Hacer algo normal con suavidad. Atarse los zapatos, colocar unos lápices, abrir una carpeta para tomar apuntes, una reunión social, coger un servilleta o dar un toquecito amistoso en el hombro a un conocido. Procurar que los movimientos «mágicos» se acerquen más a la cámara lenta que a la velocidad del rayo y que parezcan más un circunloquio que un ritual salvador.
Sostener la mirada y prestar atención directa a los otros como si se estuviera enormemente interesado en lo que dicen. Procurar centrar la atención en los asuntos tratados, reforzándola con preguntas guion como «¿qué me parece lo que dice?» «¿qué es lo más discutible?». Si vamos a la caza de una idea interesante que compartir, acabaremos encontrando un tema interesante e inteligente que nos ayude sobre manera a sentir que damos «buena imagen» y que aportamos cosas a los demás, con lo que dejaremos de ser inmediatamente «usurpadores» descubiertos in fraganti.
Perseverar. Atreverse una vez es jugárselo todo a una carta, en cambio, si probamos diez veces puede que descubramos que en dos fracasamos pero en ocho no, lo cual, aunque parezca increíble, es una buena noticia. Para sí quisieran los fondos de inversión una rentabilidad tan alta.

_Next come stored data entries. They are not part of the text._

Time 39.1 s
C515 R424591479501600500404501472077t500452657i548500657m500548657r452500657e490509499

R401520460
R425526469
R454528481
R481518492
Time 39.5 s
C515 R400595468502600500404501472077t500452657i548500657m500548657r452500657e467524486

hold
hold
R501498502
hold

No recurrir a la bebida para solucionar el problema. Aunque en un primer momento parezca ayudarnos a coger valor, a largo plazo puede ser contraproducente por el efecto depresivo que también tiene abusar del alcohol y porque pronto descubriremos que el miedo puede crecer más para vencer la triquiñuela con la que pretendemos zafarnos de sus garras.
Mejorar nuestra asertividad, espontaneidad y auto-promoción para lograr un enfoque distinto a nuestras acciones y lograr no parecer delincuentes ante un tribunal. La tendencia natural es empequeñecerse, inhibirse, en general sabiéndose acreedor de un fallo - a su ojos horrible y denigrante- . Por el contrario, un enfoque más positivo y práctico es aislar el fallo, volverlo un «pequeño engorro» y no dejar que nos afecte más allá de unos límites estrechos, además de apoyarnos en la roca sólida de las cosas de las que uno se sentiría orgulloso.

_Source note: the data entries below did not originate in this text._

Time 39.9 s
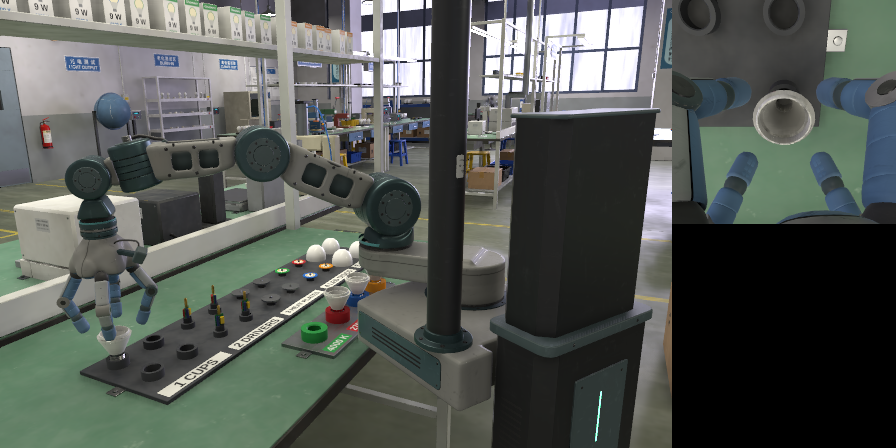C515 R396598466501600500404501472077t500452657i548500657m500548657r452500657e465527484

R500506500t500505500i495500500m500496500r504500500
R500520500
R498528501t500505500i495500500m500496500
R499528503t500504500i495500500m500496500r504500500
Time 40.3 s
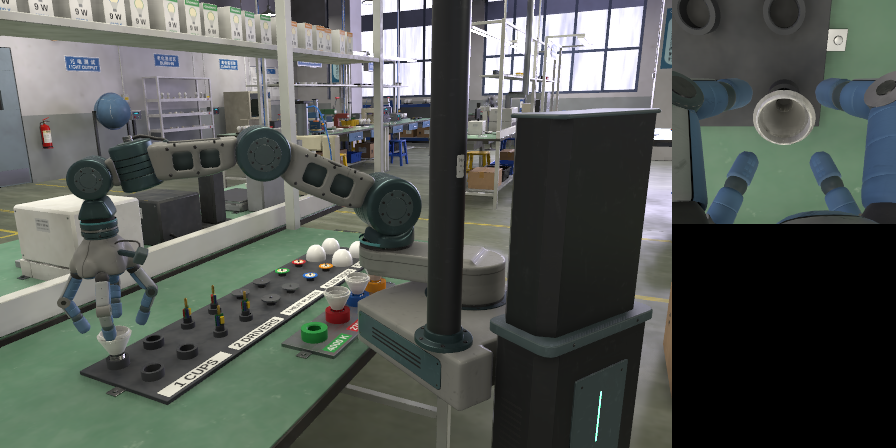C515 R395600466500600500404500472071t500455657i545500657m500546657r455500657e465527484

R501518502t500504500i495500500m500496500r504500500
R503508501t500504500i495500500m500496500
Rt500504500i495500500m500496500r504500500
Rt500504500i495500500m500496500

Expresarnos de una forma más atrevida, en vez de apocada o acomplejada, ante las personas que más nos impresionan que suele coincidir con las ocasiones en que nuestra mano tiembla. La palabra y el humor son excelentes antídotos del miedo y logramos un cierto contrapeso de la ansiedad poniendo «entre las cuerdas» a quienes nos la producen. Es una forma de tomarnos las cosas mucho menos dramática.
Buscar el apoyo de grupos de personas que hayan superado este problema o asesoramiento personalizado de un psicólogo para aumentar los recursos de control emocional y conocer mejor los puntos débiles, al menos los implicados en el problema. Está especialmente indicado recurrir al profesional si los temores interfieren seriamente en el desempeño laboral o social.